DAVID D. NOCE, Magistrate Judge.
This action is before the court for judicial review of the final decision of the defendant Commissioner of Social Security denying the application of plaintiff Joyce Castro for disability insurance benefits under Title II of the Social Security Act, 42 U.S.C. §§ 401-434. The parties have consented to the exercise of plenary authority by the undersigned United States Magistrate Judge pursuant to 28 U.S.C. § 636(c). For the reasons set forth below, the final decision of the Commissioner is affirmed.
Plaintiff was born on December 7, 1950 and was 65 years old at the time of her hearing. She filed her application on October 21, 2013, alleging a February 15, 2013 onset date. (Tr. 120, 479, 665.) She alleged disability due to high blood pressure, diabetes, leaking heart valve, high cholesterol, asthma, chronic obstructive pulmonary disease (COPD), depression, laryngitis, and a heart murmur. (Tr. 337.) Her application was denied, and she requested a hearing before an ALJ. (Tr. 239-49.)

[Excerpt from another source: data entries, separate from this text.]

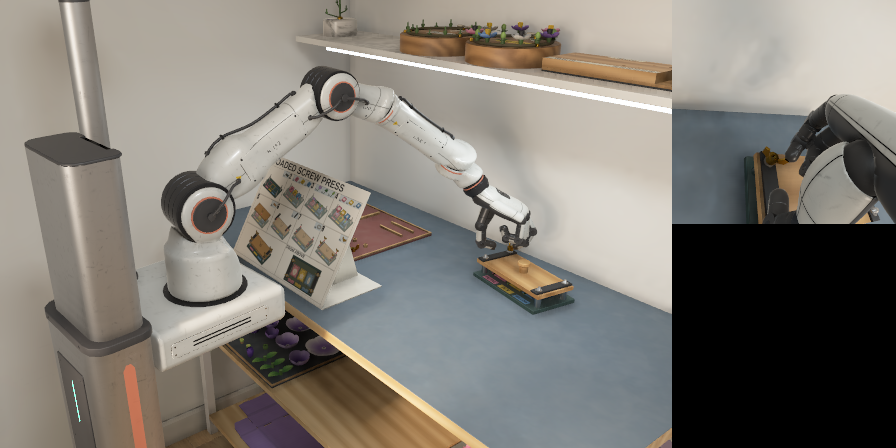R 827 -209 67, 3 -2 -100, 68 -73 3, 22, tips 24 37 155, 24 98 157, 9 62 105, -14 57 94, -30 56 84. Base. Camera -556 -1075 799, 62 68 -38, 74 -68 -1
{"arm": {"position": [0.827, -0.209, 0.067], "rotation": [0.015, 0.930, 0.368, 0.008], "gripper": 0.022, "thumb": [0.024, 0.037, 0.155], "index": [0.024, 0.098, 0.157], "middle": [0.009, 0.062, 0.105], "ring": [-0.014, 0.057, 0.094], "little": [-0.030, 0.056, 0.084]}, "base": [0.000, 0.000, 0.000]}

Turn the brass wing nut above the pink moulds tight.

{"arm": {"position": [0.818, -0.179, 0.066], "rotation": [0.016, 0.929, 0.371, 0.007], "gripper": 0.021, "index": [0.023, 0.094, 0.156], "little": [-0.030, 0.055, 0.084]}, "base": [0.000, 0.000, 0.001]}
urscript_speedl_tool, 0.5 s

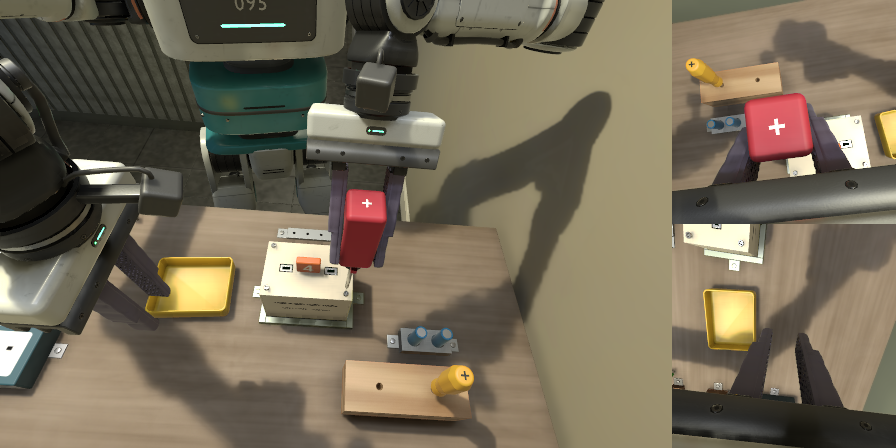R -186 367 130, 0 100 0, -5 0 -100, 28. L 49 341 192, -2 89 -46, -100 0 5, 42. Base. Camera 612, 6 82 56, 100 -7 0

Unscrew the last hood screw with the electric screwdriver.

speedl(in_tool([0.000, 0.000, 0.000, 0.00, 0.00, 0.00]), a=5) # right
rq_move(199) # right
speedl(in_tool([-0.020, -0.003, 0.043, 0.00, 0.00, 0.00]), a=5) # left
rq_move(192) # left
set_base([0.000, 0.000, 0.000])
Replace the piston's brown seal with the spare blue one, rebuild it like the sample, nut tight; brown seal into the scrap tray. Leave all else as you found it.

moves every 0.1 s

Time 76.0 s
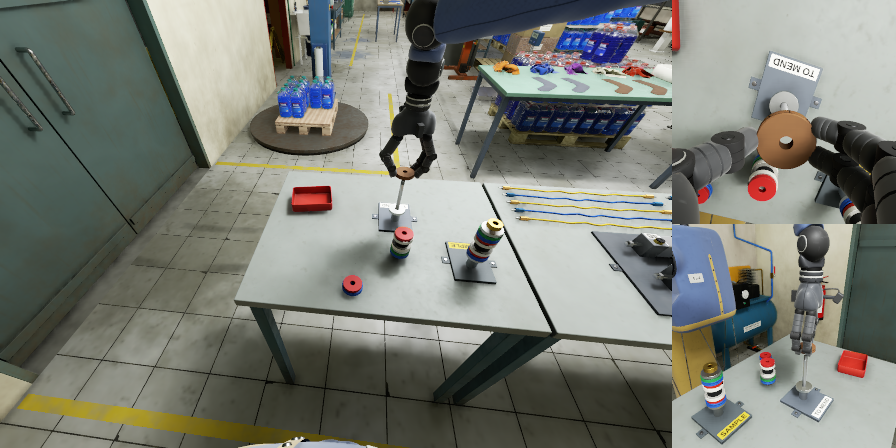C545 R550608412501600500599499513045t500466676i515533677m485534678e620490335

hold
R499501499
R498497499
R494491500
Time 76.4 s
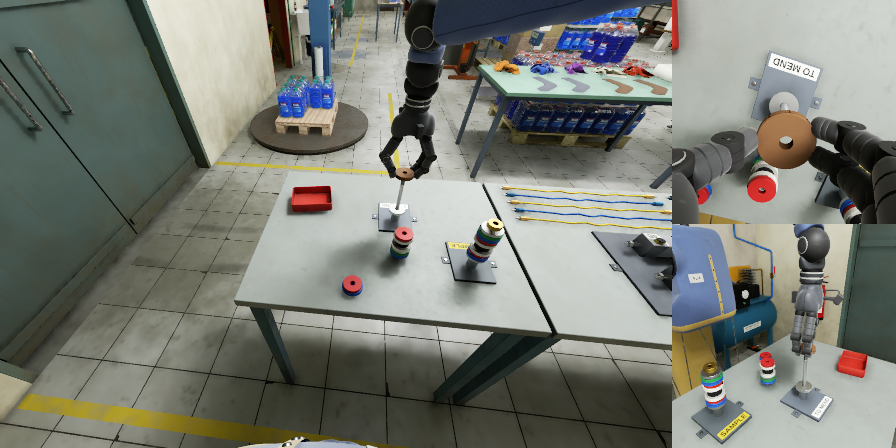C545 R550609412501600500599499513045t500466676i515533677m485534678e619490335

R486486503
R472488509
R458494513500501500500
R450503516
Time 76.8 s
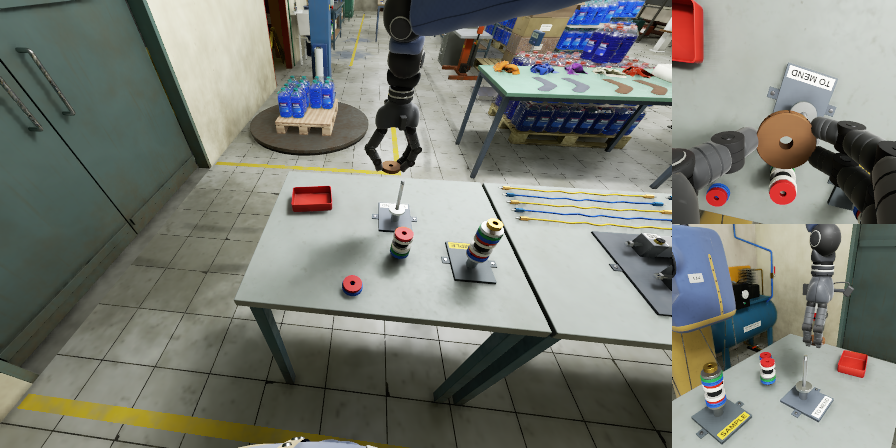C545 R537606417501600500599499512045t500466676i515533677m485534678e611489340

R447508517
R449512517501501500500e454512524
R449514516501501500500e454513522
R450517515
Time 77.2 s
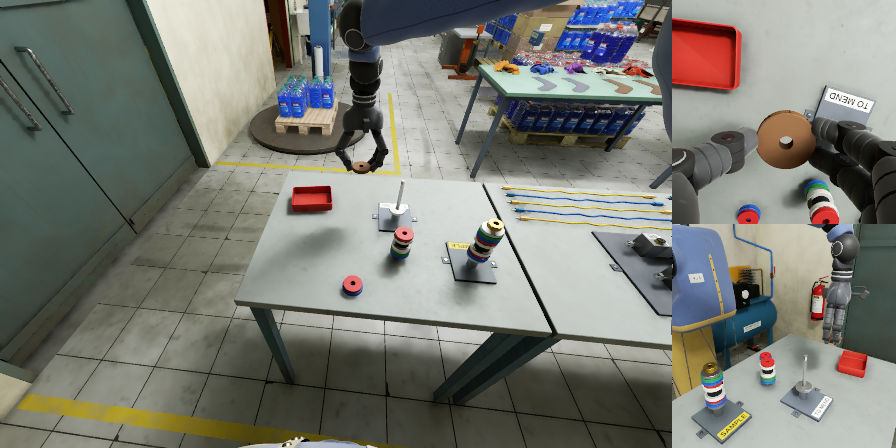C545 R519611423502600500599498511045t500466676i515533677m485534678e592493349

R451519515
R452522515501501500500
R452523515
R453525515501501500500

On April 13, 2016, following a hearing, an ALJ found that plaintiff was not disabled as defined in the Act. (Tr. 120-29.) She moved the Appeals Council to allow her to present new and material evidence, medical records from Mercy Hospital-Washington from November 12, 2013 to November 5, 2015. (Tr. 9.) On May 19, 2017, the Appeals Council denied her request for review, starting that it found no reason under the rules to review the ALJ's decision. (Tr. 1-5, 295-98.) Thus, the decision of the ALJ stands as the final decision of the Commissioner.

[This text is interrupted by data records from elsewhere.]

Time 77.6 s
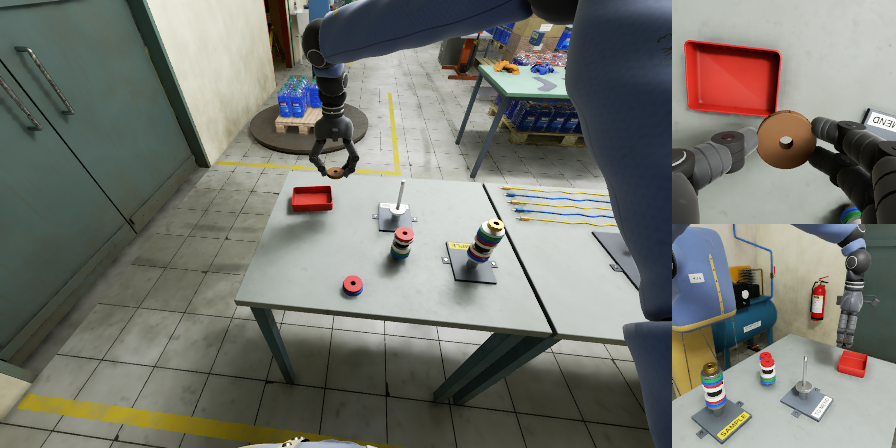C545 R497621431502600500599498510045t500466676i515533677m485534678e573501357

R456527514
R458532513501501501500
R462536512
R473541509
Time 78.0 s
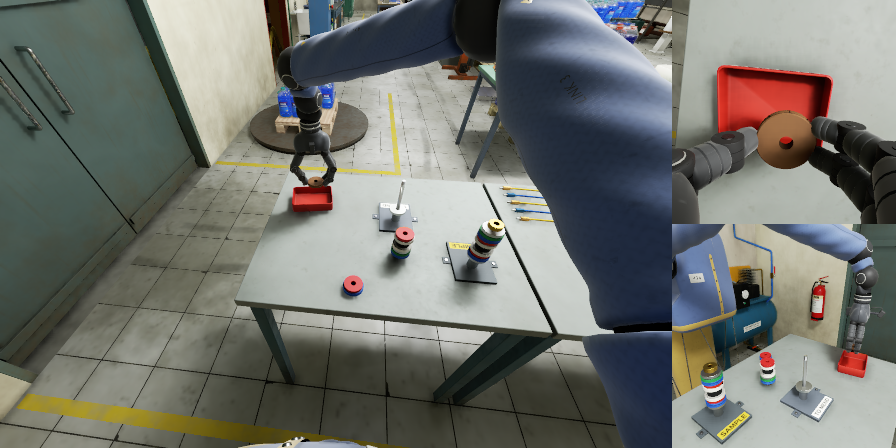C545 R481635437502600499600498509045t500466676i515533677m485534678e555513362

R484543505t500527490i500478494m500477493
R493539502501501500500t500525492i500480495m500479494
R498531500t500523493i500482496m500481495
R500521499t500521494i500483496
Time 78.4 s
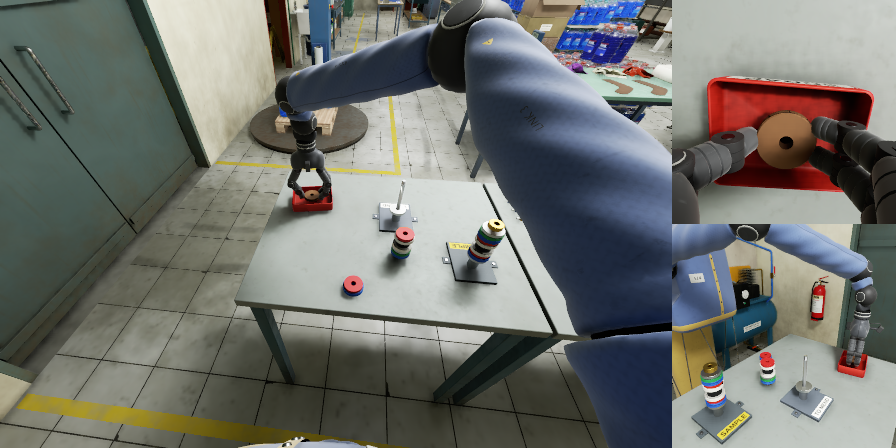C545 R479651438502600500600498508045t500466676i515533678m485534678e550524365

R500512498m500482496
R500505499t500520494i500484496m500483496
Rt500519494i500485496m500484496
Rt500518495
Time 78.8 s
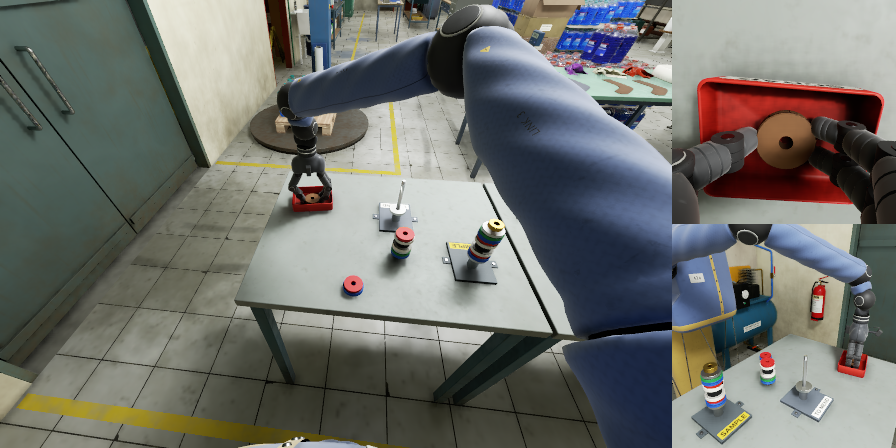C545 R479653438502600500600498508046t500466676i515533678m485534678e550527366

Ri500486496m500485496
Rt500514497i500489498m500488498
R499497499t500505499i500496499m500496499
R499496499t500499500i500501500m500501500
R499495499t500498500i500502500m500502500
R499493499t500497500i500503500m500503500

The following is a summary of plaintiff's medical history relevant to this appeal. On October 28, 2013, plaintiff was seen at Mercy Hospital to establish care. She stated that she was applying for disability. Deborah Beste, N.P., examined plaintiff and diagnosed hypertension, diabetes, asthma, mitral valve prolapse, tobacco use disorder, marijuana abuse, depression, gastro esophageal reflux disease (GERD), rib pain, and chronic laryngitis. She had smoked a pack of cigarettes every day for 46 years. She was prescribed Celexa, an antidepressant, and Lisinopril, for high blood pressure, and instructed to return in two weeks. (Tr. 420-34.)

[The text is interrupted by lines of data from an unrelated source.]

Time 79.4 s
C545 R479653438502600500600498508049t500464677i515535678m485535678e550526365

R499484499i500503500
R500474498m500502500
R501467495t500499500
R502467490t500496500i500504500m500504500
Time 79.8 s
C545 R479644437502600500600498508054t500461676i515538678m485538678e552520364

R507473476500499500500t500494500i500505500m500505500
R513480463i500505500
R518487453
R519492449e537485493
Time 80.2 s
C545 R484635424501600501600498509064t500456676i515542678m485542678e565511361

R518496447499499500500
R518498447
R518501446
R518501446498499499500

Plaintiff returned to Mercy Hospital on November 14, 2013 for follow-up and complaints of hoarseness. Her blood pressure was elevated and needed better control. A laryngoscopy was ordered. She also complained of headaches and some chest pressure. (Tr. 671-77.) She was seen again on November 20, 2013. She stated that she had stopped taking Celexa because it made her nauseated, that she did not want to take anything more for her depression, and that she did not want to go to counseling. (Tr. 665.) On July 28, 2014, she was seen for an earache. Her blood pressure was elevated. She reported that she had run out of her blood pressure medication months earlier. She was restarted on Atenolol, used to treat high blood pressure. (Tr. 638-49.)
On January 13, 2014, plaintiff underwent a consultative psychological evaluation by Paul Rexroat, Ph.D., a psychologist, for her depression. (Tr. 501-04.) She reported that anxiety was not a problem for her and that she had never received treatment from a mental health professional. She reported feeling sad, lonely, and worthless, as well as being easily irritated even though she still liked being around other people. She described being forgetful and having trouble concentrating. She believed she had been intermittently depressed for fifteen years. (Tr. 502.)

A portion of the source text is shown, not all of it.